Sindrome da Burn Out?

  • Il Burn Out, correggetemi se sbaglio, è la condizione per la quale si affronta il proprio lavoro e la propria vita in maniera terribilmente passiva e distaccata, come se non fosse la nostra, diventandone di fatto spettatori di tutto ciò che succede. Premetto che io faccio un lavoro estremamente stressante e ho anche fatto corsi sul benessere psicologico, tuttavia, nonostante questo, ultimamente mi sento molto annoiato, mi pesa fare qualsiasi cosa, anche uscire di casa, se posso evito, qualsiasi evento esterno mi disturba come se fosse un macigno insopportabile. Non credo di essere in Burn Out, quella probabilmente è una condizione molto più grave della mia, ma egualmente mi sembra difficile uscire da questa situazione. Voi conoscete il fenomeno?

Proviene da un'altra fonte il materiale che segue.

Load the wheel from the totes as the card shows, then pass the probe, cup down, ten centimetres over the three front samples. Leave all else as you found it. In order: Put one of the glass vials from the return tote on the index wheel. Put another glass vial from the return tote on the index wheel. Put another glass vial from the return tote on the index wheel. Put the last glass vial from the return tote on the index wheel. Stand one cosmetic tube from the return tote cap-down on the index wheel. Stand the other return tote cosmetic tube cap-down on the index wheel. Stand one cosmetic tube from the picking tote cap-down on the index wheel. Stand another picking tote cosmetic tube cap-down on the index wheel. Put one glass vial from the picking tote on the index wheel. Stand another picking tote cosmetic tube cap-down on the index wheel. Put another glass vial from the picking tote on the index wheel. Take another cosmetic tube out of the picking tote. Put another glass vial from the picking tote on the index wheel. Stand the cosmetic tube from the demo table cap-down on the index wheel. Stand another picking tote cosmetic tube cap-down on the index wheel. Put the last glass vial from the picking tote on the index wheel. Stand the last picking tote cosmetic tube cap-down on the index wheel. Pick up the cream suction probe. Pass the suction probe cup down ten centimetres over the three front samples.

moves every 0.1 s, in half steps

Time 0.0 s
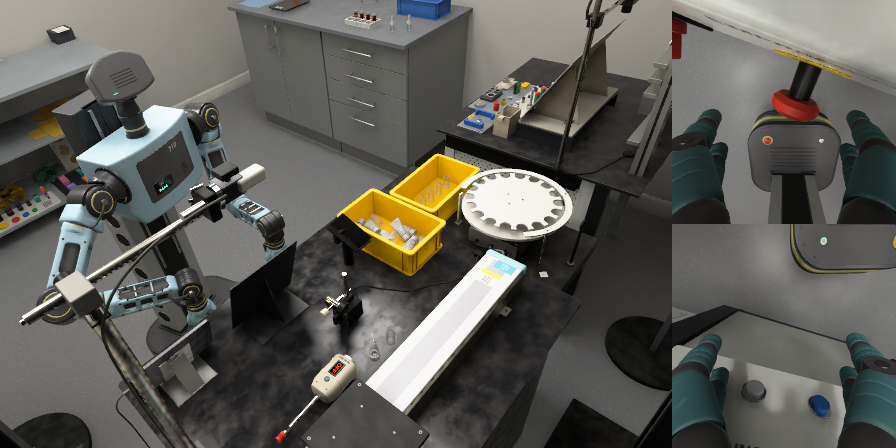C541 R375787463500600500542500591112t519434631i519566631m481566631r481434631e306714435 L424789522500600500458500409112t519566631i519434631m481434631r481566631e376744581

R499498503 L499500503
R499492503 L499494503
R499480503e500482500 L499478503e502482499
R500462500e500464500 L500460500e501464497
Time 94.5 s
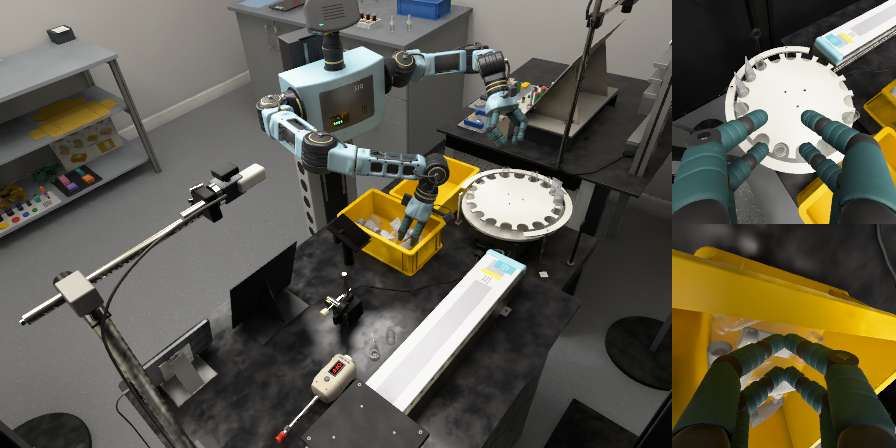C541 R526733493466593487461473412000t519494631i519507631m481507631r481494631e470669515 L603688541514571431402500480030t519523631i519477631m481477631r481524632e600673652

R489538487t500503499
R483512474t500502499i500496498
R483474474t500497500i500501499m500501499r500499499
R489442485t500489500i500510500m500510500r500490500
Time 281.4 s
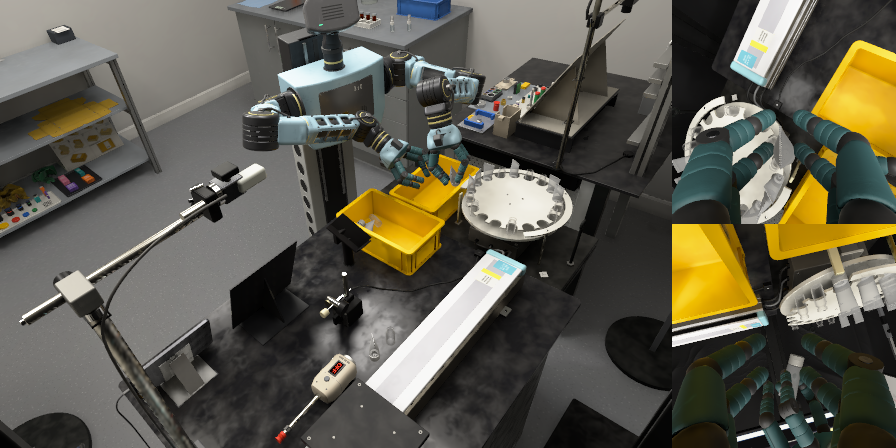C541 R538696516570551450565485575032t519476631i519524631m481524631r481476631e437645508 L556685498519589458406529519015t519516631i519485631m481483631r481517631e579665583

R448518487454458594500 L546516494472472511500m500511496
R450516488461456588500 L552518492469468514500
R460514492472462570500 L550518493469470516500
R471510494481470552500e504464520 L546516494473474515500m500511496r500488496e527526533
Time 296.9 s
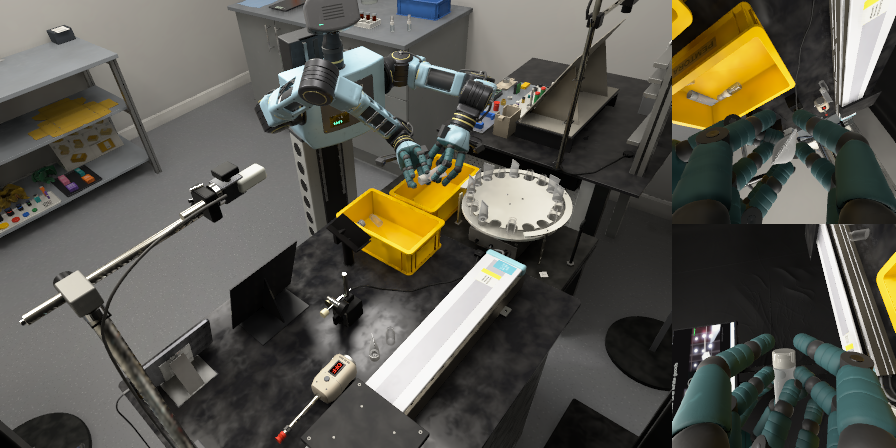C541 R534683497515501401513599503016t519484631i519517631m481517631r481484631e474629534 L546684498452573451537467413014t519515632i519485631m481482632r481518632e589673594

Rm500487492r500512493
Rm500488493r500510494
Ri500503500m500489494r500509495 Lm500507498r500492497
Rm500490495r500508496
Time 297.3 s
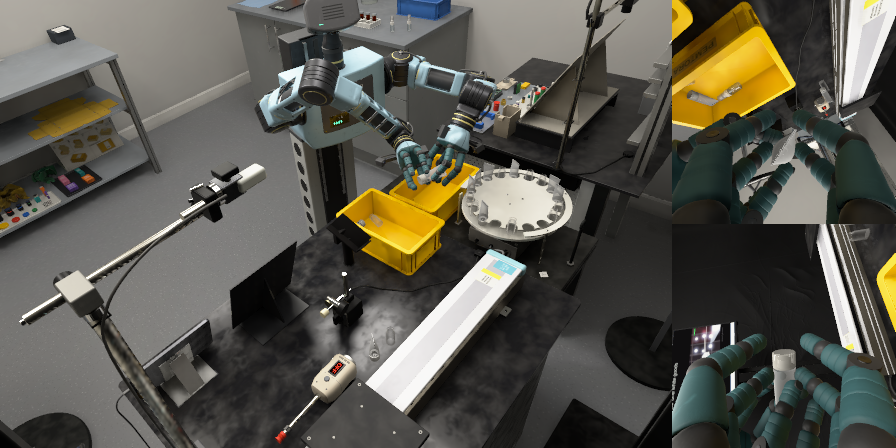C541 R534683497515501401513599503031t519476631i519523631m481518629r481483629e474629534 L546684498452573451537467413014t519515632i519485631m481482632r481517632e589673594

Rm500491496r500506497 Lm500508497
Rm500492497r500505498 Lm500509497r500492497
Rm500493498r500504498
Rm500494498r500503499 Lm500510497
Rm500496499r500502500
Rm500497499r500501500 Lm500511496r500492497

  • Ciao, non conosco il fenomeno. L'ho sentito nominare, ma sinceramente non ho mai approfondito.


    Detto questo, mi ritrovo molto in ciò che hai scritto. Ho pure io la continua e terribile sensazione di essere spettatore della mia vita, sono totalmente annoiato dal mio lavoro (anch'esso piuttosto stressante), anzi direi che sono proprio schifato.


    Addirittura ormai, se posso, evito pure di uscire e di incontrare colleghi e clienti.

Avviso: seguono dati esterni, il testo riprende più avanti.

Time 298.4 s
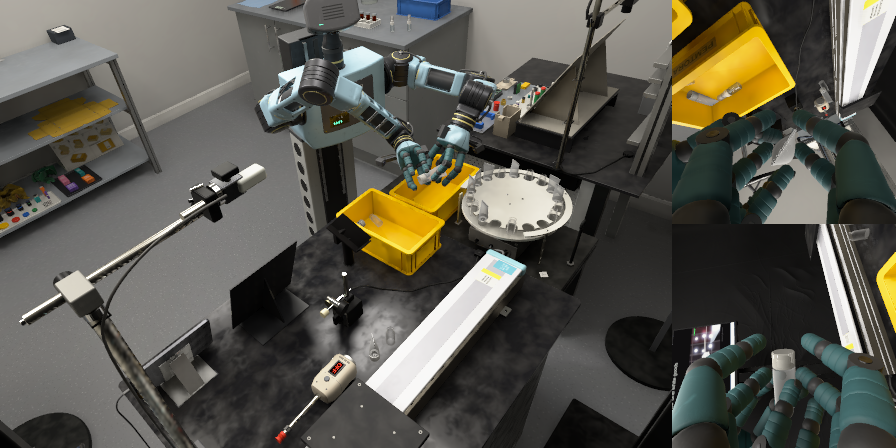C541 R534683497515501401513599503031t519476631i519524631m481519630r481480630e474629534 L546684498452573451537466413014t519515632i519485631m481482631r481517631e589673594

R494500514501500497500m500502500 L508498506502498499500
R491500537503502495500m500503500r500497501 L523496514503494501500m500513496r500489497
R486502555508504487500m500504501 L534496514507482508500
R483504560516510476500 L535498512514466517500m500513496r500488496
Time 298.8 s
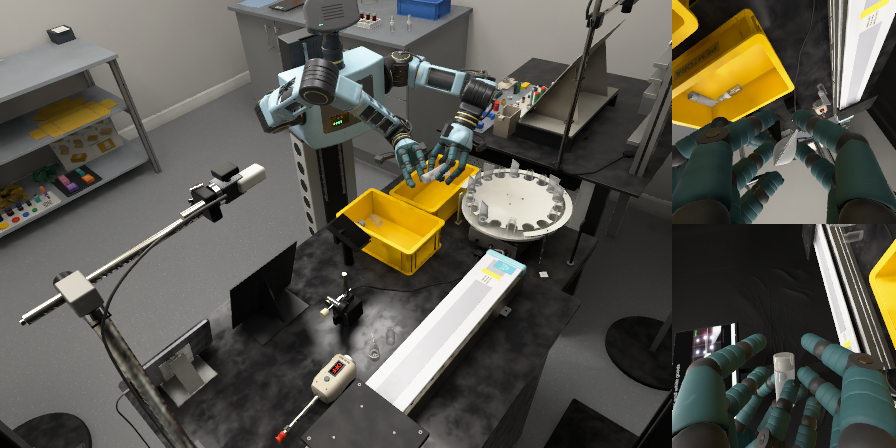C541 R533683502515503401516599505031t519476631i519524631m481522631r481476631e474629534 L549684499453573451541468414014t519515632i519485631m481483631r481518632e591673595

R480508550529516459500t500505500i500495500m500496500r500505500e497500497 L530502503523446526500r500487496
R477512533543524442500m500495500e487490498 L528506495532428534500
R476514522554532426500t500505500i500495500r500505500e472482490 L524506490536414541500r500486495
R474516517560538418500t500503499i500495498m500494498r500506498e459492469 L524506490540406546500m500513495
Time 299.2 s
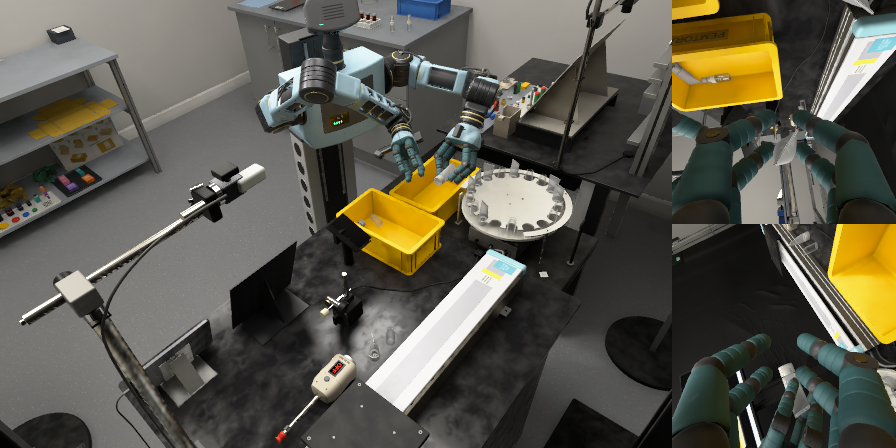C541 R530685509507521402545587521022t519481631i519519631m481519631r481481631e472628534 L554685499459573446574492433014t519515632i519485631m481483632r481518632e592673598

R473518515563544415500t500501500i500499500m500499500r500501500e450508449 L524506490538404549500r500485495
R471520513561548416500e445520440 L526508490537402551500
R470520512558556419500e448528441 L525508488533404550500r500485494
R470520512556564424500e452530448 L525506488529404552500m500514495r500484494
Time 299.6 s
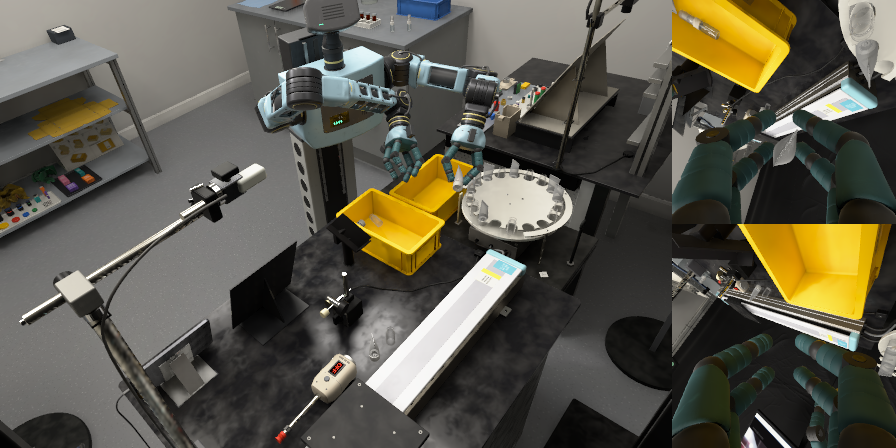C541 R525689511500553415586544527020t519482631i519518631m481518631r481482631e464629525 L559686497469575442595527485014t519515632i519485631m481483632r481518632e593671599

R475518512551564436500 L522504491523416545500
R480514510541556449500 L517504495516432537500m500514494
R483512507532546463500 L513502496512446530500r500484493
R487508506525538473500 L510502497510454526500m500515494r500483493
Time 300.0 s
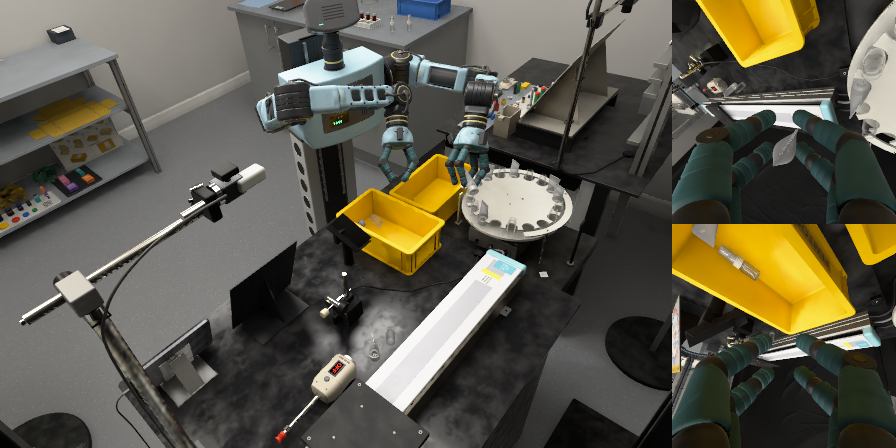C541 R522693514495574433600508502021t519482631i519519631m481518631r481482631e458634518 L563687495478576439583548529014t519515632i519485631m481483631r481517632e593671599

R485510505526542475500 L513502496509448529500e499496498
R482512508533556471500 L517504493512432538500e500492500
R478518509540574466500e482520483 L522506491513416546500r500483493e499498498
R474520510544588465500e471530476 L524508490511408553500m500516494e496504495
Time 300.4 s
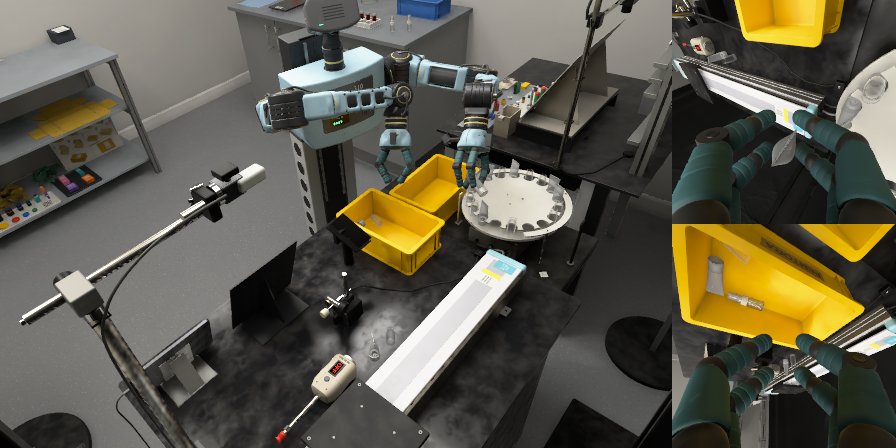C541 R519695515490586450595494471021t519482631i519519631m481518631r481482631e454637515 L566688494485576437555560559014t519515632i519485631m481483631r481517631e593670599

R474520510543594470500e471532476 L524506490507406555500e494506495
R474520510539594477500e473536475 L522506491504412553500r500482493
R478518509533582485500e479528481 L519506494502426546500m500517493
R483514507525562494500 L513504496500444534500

    Arrivo alla fine della giornata con la consapevolezza di aver buttato via, per l'ennesima volta, un pezzettino della mia vita e questo accade ormai da tanti, troppi mesi.


    Mi sveglio al mattino con l'angoscia per quello che la giornata lavorativa avrà da offrire, vorrei cambiare lavoro ma non ho il coraggio di farlo e non so perché. Praticamente continuo a sprecare la mia vita in maniera vergognosa

  • Ciò che a me fa andare avanti è l'ottimo rapporto che ho con i miei colleghi che sono anche in buona parte i miei amici, ho cambiato città per lavoro e sono le persone che ho modo di frequentare più spesso.

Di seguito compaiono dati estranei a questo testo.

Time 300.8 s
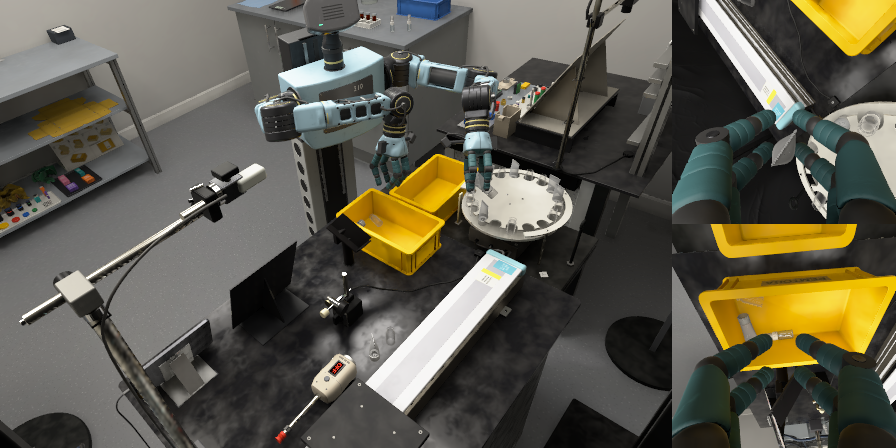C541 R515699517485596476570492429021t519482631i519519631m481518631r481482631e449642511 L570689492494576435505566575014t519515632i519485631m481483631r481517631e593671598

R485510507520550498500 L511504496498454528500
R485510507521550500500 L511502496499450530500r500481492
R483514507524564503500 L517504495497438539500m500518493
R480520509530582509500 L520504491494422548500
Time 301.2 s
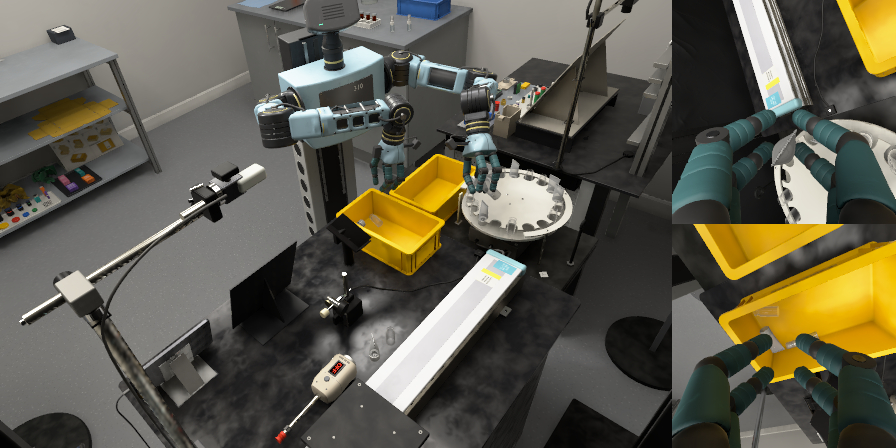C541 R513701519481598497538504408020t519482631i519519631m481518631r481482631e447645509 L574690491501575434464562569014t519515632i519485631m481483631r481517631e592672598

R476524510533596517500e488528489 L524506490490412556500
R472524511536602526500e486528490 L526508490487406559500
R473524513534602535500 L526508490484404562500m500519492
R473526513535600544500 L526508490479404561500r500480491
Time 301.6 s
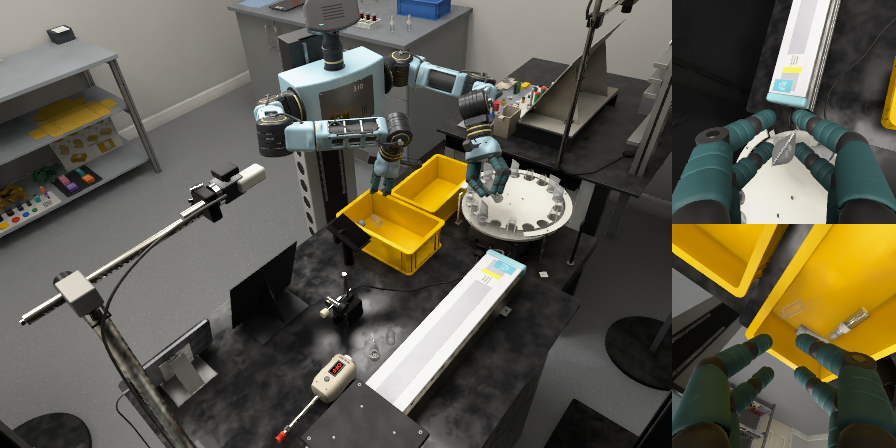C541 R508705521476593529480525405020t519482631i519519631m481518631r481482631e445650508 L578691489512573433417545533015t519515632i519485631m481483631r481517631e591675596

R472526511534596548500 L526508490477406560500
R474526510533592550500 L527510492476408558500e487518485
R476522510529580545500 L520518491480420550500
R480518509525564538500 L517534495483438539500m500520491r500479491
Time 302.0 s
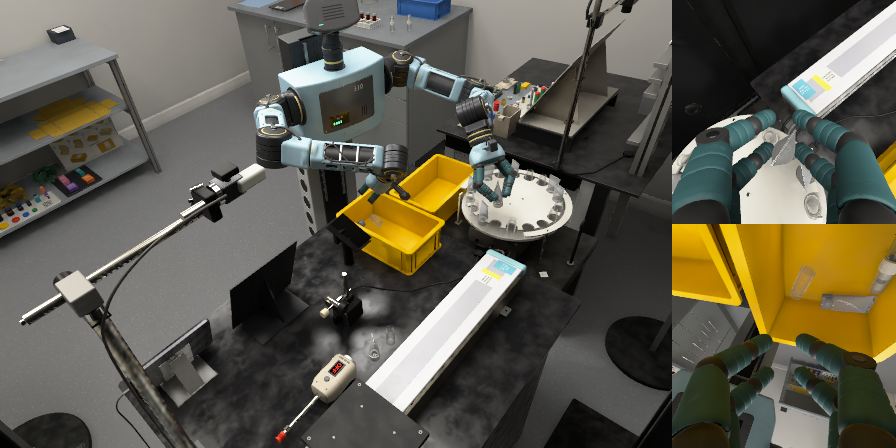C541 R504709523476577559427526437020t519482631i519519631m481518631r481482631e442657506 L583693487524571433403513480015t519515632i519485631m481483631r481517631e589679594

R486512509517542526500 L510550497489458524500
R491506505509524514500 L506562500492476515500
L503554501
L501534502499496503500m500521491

    La cosa che mi dispiace è che a volte sono talmente stanco da non fare altro che oziare e recuperare dopo una giornata di lavoro, faccio i turni, quindi soffro terribilmente anche la irregolarità del sonno che mi butta giù. Mi piacerebbe essere più attivo e potermi costruire un hobbies, purtroppo quelle cose che una volta mi piacevano adesso mi annoiano pure e non ho capito se questo sta succedendo perché sono cambiato ed è stato il nuovo lavoro a farlo.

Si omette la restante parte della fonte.